Infrastructure Partnerships Australia
- Type: Partnership
- Industry: Infrastructure
- Founded: 2005
- Headquarters: 95 Pitt street, Sydney 2000
- Key people: Adrian Dwyer (Chief Executive Officer), Sir Rod Eddington AO (Chairman)
- Website: www.infrastructure.org.au

= Infrastructure Partnerships Australia =

Australian think tank

Infrastructure Partnerships Australia (IPA) is an industry body representing Australia’s infrastructure industry.
Infrastructure Partnerships Australia was launched in 2005 by then NSW Premier Morris Iemma, and in Victoria by then Treasurer John Brumby, drawing together senior public and private sector Chief Executives in infrastructure businesses. The Australian Council for Infrastructure Development (AusCID) amalgamated with Infrastructure Partnerships Australia in September 2006.

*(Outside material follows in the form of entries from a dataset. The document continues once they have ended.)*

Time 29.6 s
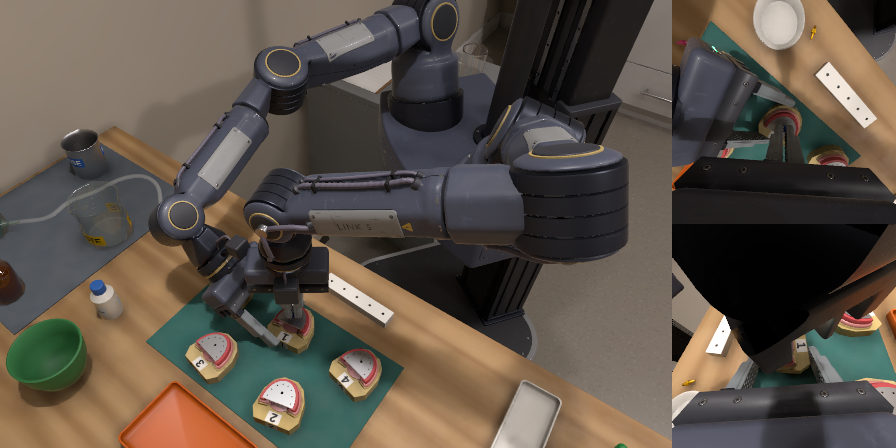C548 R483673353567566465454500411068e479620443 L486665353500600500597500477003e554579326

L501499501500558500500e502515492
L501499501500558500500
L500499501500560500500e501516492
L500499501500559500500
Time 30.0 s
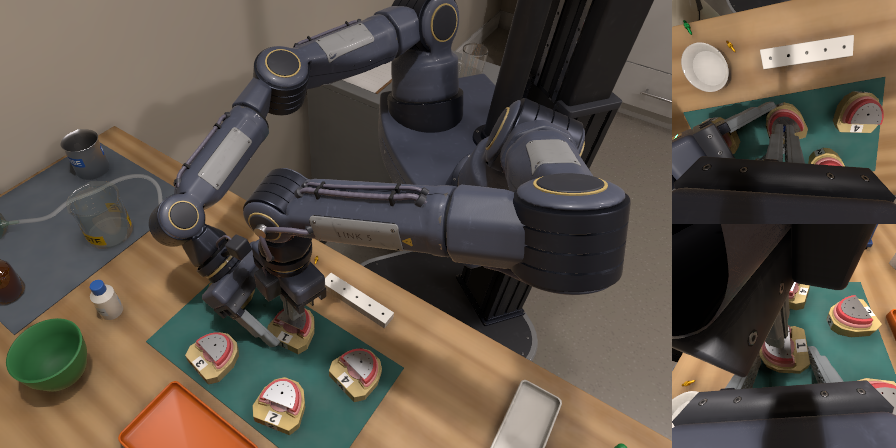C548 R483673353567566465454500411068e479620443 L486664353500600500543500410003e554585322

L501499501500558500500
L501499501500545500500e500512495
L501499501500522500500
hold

Infrastructure Partnerships Australia aspires to inform the public policy debate around solutions to Australia's infrastructure challenges, initially focussed largely on the development of privately financed procurement models, including public private partnerships (PPPs).

The organisation provides policy research and commentary around a number of key issues in Australia, including:
- Road User Charging
- Electricity networks

- And other transport, utilities, social infrastructure and taxation reforms

Infrastructure Partnerships Australia also publishes the Australian Infrastructure Metric in conjunction with BIS Shrapnel, a quarterly survey of construction work won.

Infrastructure Partnerships Australia's policy and research programme is informed by its organisation’s National Advisory Board, policy taskforces and research units looking at taxation and regulations bearing on infrastructure markets.

The group’s Chairman is Sir Rod Eddington AO and Chief Executive is Adrian Dwyer. IPA's Patrons include founding Chairman Mark Birrell, former NSW Liberal Premier Nick Greiner, Macquarie Group's Nicholas Moore, former Sydney Water Managing Director, Chief Executive Officer Kerry Schott, Transfield's Tony Shepherd and Adrian Kloeden.